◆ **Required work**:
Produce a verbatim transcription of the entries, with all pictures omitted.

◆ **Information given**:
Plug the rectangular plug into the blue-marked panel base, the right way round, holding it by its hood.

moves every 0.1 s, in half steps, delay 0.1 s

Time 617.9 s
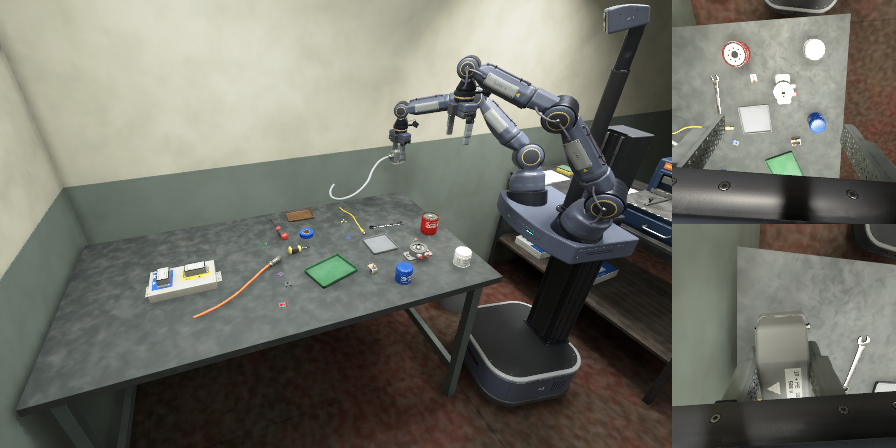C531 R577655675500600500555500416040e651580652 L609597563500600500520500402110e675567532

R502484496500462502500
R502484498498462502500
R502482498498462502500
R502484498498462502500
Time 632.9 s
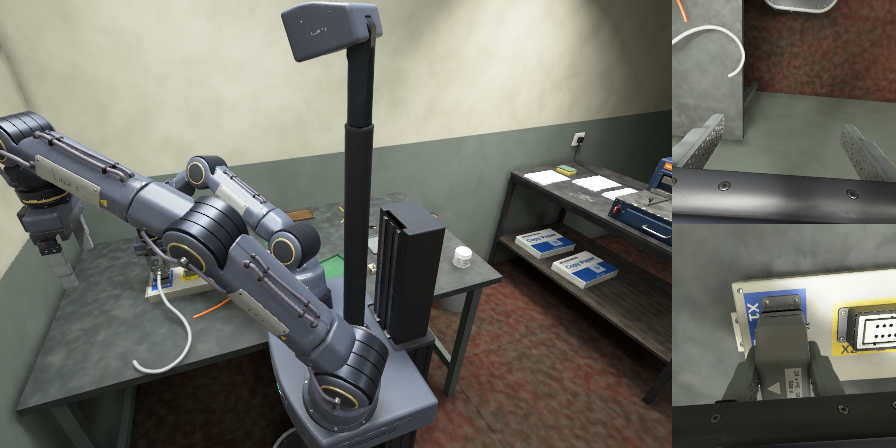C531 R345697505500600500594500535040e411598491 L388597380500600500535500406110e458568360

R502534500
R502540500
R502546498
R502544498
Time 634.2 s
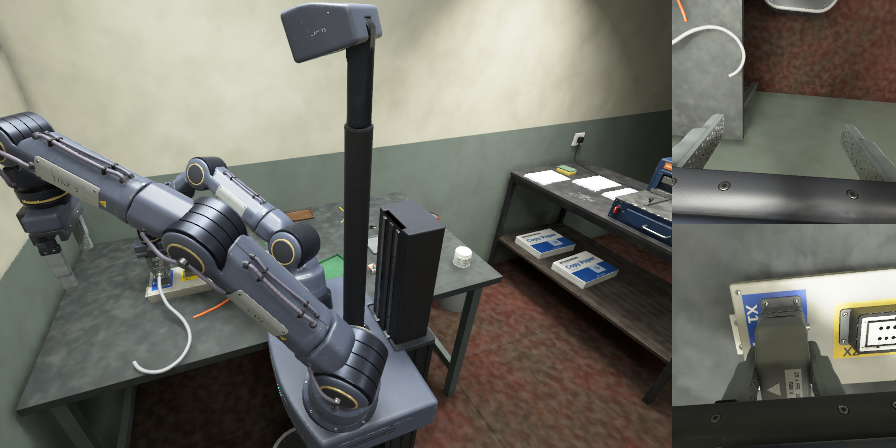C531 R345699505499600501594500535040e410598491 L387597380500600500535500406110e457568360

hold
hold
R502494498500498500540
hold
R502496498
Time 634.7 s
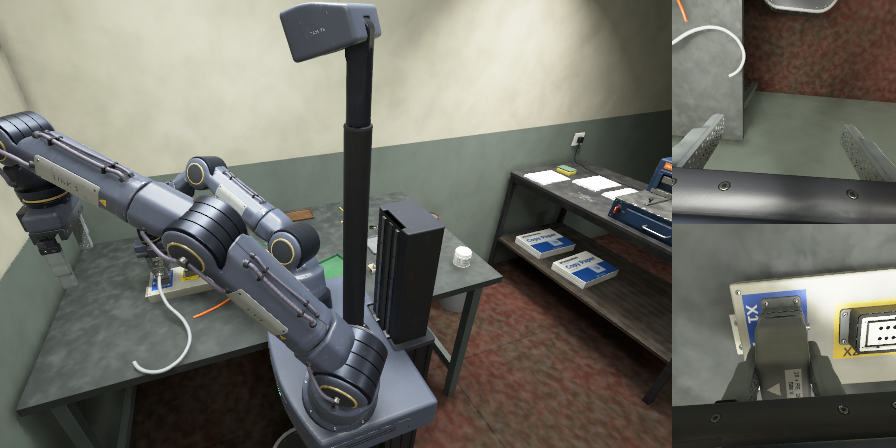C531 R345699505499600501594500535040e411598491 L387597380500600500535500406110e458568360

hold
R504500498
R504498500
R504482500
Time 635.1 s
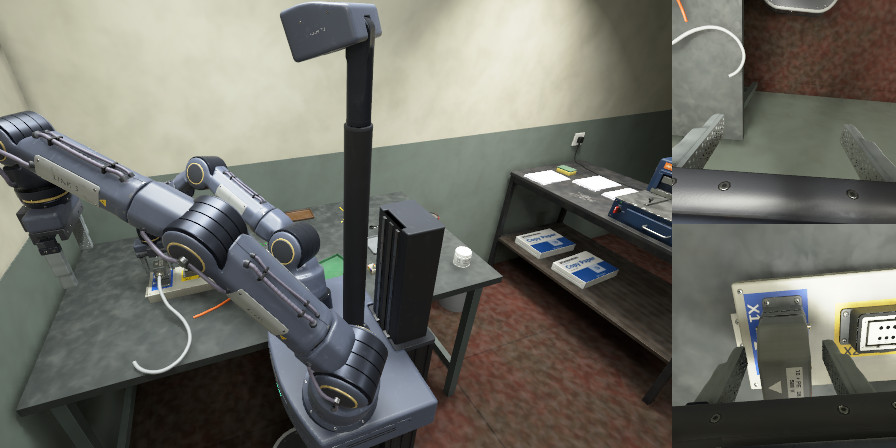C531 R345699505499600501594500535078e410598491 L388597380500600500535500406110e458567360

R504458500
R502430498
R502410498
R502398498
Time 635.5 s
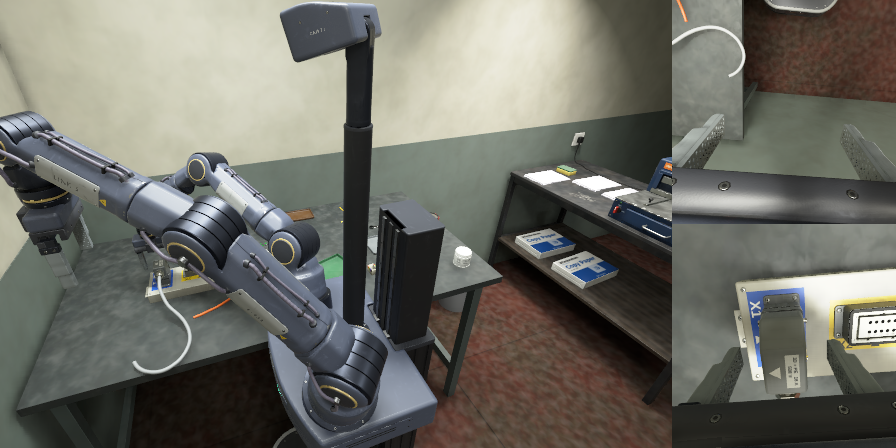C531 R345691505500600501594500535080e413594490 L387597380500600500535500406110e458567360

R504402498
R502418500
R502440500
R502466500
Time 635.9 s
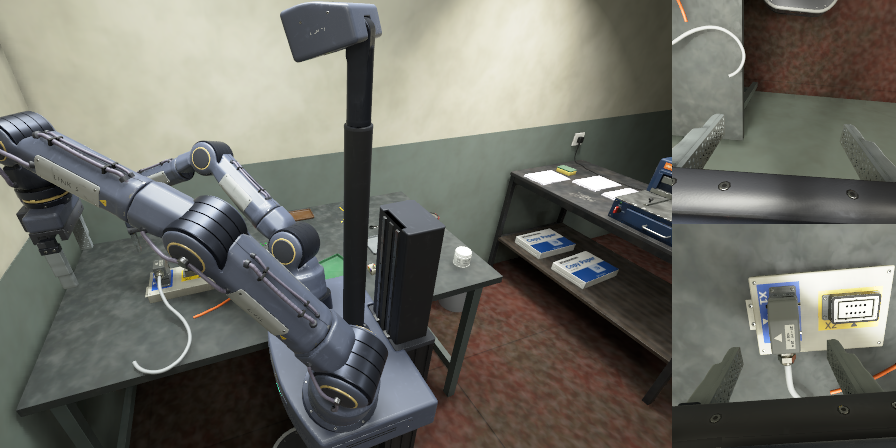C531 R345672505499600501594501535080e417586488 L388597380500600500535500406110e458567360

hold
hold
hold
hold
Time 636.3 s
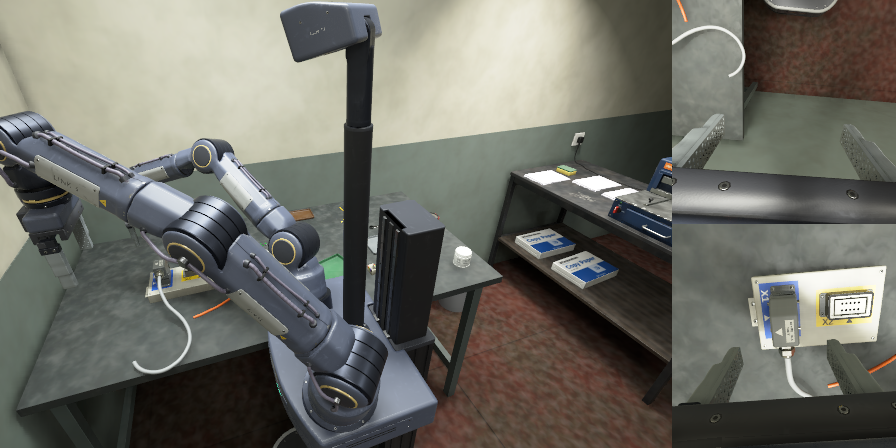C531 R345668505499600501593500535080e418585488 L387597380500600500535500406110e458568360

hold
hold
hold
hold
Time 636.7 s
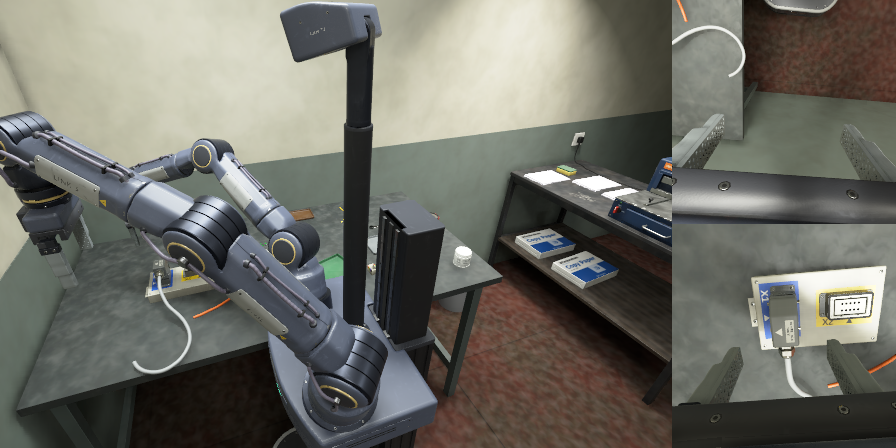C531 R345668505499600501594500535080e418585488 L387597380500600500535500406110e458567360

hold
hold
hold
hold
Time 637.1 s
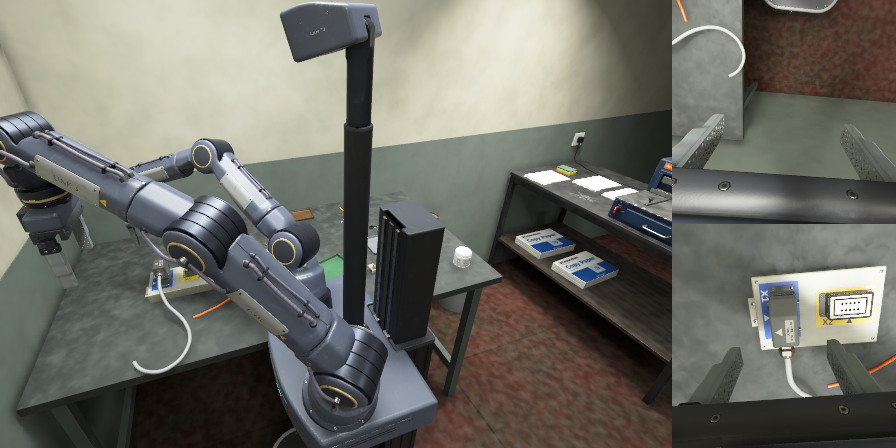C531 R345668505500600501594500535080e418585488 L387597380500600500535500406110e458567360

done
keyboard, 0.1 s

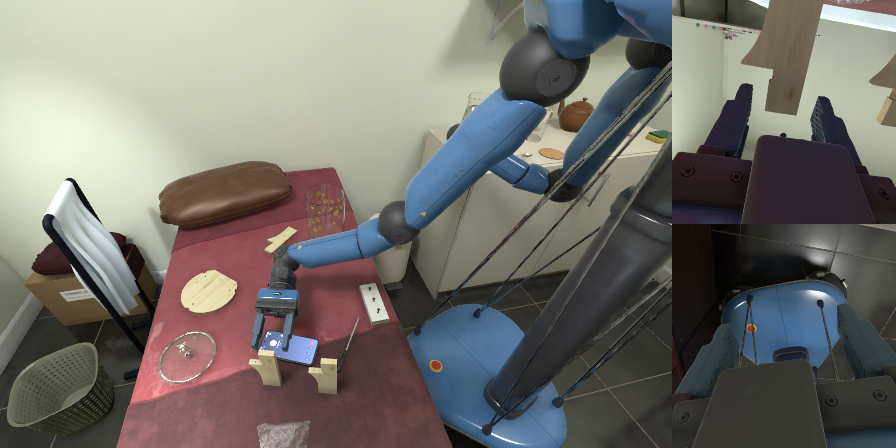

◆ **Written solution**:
Plug the rectangular plug into the blue-marked panel base, the right way round, holding it by its hood.

moves every 0.1 s, in half steps, delay 0.1 s

Time 617.9 s
C531 R577655675500600500555500416040e651580652 L609597563500600500520500402110e675567532

R502484496500462502500
R502484498498462502500
R502482498498462502500
R502484498498462502500
Time 632.9 s
C531 R345697505500600500594500535040e411598491 L388597380500600500535500406110e458568360

R502534500
R502540500
R502546498
R502544498
Time 634.2 s
C531 R345699505499600501594500535040e410598491 L387597380500600500535500406110e457568360

hold
hold
R502494498500498500540
hold
R502496498
Time 634.7 s
C531 R345699505499600501594500535040e411598491 L387597380500600500535500406110e458568360

hold
R504500498
R504498500
R504482500
Time 635.1 s
C531 R345699505499600501594500535078e410598491 L388597380500600500535500406110e458567360

R504458500
R502430498
R502410498
R502398498
Time 635.5 s
C531 R345691505500600501594500535080e413594490 L387597380500600500535500406110e458567360

R504402498
R502418500
R502440500
R502466500
Time 635.9 s
C531 R345672505499600501594501535080e417586488 L388597380500600500535500406110e458567360

hold
hold
hold
hold
Time 636.3 s
C531 R345668505499600501593500535080e418585488 L387597380500600500535500406110e458568360

hold
hold
hold
hold
Time 636.7 s
C531 R345668505499600501594500535080e418585488 L387597380500600500535500406110e458567360

hold
hold
hold
hold
Time 637.1 s
C531 R345668505500600501594500535080e418585488 L387597380500600500535500406110e458567360

done
keyboard, 0.1 s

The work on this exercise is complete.